From the ASA National Blog:
by: Sal Sodaro
Safe access to medical cannabis became law in Connecticut today, when HB 5389 was signed into law by Governor Dannel Malloy. The compassionate use bill will take effect on October 1st, 2012. Below is a perspective from a Connecticut patient who testified in support of the bill this Spring.
I am proud to see medical cannabis legalized in my home state of Connecticut. The path to compassion was not an easy one – the bill’s passage in the Senate was contentious. The vote came only after over 10 hours of debate, about 9 of which were entirely taken up by Senator Toni Boucher (R-143rd District), who made no one but Strom Thurmond’s ghost happy with her marathon filibuster attempt, which was filled with “reefer madness” scare tactics, misinformation, and easily contradicted statistics. None of her 48(!) proposed amendments passed, the handful that were brought up were soundly rejected.
May 5, 2012 was a long day for me. Several friends, fellow advocates and I were home watching CT-N starting at 4pm sharp, when the Senate debate on the bill was supposed to begin (it officially began around 4:20pm, interestingly enough). It soon became clear that it would not be what time will the bill receive a vote, but what day. The first person to speak was the Judiciary Committee Chair, Sen. Eric Coleman (D-Hartford/Bloomfield/Windsor). The second was Deputy Minority Leader John Kissel (R-7th District). Both men heartily approved of the bill, making well known the positive implications of the bill far outweighed the negatives, and how the bill was about helping sick people, not turning healthy people sick.
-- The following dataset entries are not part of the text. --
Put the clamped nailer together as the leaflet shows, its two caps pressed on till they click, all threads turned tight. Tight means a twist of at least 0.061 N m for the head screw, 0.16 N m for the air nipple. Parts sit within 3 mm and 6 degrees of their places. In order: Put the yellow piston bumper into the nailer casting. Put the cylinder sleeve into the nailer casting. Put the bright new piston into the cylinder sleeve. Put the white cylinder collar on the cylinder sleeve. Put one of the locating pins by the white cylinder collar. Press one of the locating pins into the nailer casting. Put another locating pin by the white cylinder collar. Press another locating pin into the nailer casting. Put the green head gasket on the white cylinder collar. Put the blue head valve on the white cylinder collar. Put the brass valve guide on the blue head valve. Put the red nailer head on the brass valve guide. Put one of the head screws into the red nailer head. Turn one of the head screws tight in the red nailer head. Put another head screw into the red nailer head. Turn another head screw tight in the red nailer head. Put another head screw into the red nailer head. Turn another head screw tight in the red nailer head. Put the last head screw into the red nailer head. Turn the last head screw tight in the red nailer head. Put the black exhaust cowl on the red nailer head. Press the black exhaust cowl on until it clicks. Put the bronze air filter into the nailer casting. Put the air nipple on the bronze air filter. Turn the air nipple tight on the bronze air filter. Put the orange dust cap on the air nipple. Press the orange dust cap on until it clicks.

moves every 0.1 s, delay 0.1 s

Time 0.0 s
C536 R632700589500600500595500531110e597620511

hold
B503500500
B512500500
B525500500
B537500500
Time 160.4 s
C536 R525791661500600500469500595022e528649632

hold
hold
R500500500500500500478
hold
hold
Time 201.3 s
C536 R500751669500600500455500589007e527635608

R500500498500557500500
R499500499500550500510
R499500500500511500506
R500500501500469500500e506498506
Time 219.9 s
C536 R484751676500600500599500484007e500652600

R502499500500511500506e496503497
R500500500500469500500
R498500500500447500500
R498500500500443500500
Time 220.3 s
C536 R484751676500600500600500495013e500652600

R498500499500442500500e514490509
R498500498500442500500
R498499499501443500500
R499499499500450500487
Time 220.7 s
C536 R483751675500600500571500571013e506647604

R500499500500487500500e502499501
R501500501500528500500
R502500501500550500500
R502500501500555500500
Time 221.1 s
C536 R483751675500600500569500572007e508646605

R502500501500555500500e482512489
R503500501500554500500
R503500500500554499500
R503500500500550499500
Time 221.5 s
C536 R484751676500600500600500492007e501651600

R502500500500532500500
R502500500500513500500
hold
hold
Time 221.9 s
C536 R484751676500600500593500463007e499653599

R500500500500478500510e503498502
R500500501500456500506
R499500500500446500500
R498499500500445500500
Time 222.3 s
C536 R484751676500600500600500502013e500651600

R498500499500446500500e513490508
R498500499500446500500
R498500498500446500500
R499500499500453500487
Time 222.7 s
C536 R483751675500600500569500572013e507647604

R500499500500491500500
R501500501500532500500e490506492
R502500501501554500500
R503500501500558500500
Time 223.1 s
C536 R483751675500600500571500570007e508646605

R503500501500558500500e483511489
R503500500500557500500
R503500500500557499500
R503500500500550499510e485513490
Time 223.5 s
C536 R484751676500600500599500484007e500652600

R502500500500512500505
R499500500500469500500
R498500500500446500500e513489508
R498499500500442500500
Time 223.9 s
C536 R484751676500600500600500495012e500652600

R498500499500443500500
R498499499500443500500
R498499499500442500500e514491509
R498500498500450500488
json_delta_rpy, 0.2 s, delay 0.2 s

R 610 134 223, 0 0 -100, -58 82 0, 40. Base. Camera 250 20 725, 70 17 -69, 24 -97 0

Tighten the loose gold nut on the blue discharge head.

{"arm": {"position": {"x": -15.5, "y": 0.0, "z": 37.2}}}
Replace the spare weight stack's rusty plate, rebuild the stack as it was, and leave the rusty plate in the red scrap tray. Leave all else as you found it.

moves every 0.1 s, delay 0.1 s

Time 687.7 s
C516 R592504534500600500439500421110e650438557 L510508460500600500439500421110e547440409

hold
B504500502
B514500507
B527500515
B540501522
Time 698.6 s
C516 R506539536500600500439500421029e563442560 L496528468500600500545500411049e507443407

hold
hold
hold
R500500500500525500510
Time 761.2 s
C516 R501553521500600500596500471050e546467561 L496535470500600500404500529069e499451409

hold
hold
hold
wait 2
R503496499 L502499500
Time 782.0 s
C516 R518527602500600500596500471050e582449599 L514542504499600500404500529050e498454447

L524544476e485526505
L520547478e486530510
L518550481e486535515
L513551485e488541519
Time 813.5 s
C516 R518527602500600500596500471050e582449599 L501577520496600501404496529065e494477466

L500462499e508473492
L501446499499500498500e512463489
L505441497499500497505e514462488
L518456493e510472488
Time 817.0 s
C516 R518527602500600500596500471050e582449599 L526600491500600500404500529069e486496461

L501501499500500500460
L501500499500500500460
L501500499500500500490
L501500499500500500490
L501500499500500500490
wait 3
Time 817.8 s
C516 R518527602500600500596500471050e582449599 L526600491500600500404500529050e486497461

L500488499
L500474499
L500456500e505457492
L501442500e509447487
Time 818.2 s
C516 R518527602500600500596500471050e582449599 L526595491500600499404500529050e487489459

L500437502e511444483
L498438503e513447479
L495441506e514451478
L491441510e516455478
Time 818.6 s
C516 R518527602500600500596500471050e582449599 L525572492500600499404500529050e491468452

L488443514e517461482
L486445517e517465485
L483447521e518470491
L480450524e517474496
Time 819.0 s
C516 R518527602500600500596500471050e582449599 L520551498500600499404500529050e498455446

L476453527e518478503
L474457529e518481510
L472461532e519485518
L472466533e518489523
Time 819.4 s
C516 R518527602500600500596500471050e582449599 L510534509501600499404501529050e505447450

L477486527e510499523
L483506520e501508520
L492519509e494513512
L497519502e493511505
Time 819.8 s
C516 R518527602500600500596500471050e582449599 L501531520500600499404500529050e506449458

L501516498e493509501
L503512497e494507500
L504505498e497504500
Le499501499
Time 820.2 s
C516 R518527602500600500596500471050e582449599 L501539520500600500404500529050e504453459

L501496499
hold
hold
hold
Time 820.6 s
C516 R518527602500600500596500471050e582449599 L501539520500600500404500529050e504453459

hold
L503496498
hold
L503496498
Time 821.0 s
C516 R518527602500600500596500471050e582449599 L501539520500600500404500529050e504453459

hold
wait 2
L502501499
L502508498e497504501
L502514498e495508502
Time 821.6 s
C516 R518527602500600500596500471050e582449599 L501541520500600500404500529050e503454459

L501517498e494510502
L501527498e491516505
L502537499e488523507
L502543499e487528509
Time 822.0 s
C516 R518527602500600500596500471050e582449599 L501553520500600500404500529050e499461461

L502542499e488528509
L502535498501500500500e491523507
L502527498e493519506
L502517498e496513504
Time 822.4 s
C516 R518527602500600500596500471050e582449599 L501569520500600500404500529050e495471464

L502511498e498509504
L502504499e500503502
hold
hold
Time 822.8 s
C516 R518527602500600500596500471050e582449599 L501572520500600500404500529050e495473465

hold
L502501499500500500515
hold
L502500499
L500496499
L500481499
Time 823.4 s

I and a few other UConn students (and many, many more patients and safe access advocates) went and spoke in favor of this bill during the Judiciary Committee hearing this past March, and Coleman and Kissel were quick to vocalize their understanding of the challenges facing patients and their loved ones. Several other members of the committee spoke up in admirable and passionate support of the bill throughout the day, but Senators Kissel and Coleman engaged patients, including myself, in a way that I hope all patients experience when testifying at a committee hearing. I appreciate what they and others (Representative Fox-D, Rep Bacchiochi-R, and more) have done to aid their constituents more than they will ever know, and I will not soon forget it.
This Medicine Really Works Better Than Other Options
Living with a chronic disease, as I have lived with Crohn’s disease for nearly my entire life, is no cakewalk. It ranks as the most difficult thing I’ve had to overcome in my life, and the pain and stress has been nothing but exacerbated by doctor after doctor, treatment after treatment, pill after prescribed pill (including dangerous opiates), all doing very little to help in the end to ease my symptoms. Cannabis brings back my appetite, relieves swelling and pain, regulates my sleep schedule, and provides a welcome respite from the stress all these maladies plus a typical contemporary college life have bestowed upon me. Is the bill perfect? No. Does cannabis absolutely cure my illness? No. Is the passage of this bill, and the subsequent freedom of CHOICE that myself and my doctors may now exercise to use medicine that truly helps a step in the right direction? The answer is a loud and unparalleled yes!
This is, in a nutshell, what I told the judiciary committee late that night in the Capitol. I can’t speak for all of them, but they, as legislators spoke for us with their votes. The senate and house were somewhat divided, but the law is now clear: Medical cannabis is coming to Connecticut. Chronic pain, watch your back!
A Great Step Forward, But Improvements Are Necessary
Senator Boucher did manage to say one thing I’ll concede to her when she boasted, “I could go on about this forever”, which she said no less than four times over her 9-hour sprint-to-nowhere. It feels very surreal and unfortunate to know far more about cannabis than some of the legislators who are legislating our safe access to medical cannabis. It feels even stranger to see legislators deciding medical worth in any capacity, but thankfully my state was fortunate to have legislators pass a medical law.
This good fortune is not absolute, however, and improvements to the bill will need to be made. Patients should be able to grow their own medicine, children under 18 should not have to suffer when medical cannabis therapy is appropriate for them and parents grant informed consent, privacy and civil protections for patients should be improved, overly cautious regulations on dispensaries ought to be relaxed, and many more conditions should be permitted. But if recent legislation is any indication of the future, we may be headed in such a promising direction.
Sal Sodaro is a student at the University of Connecticut.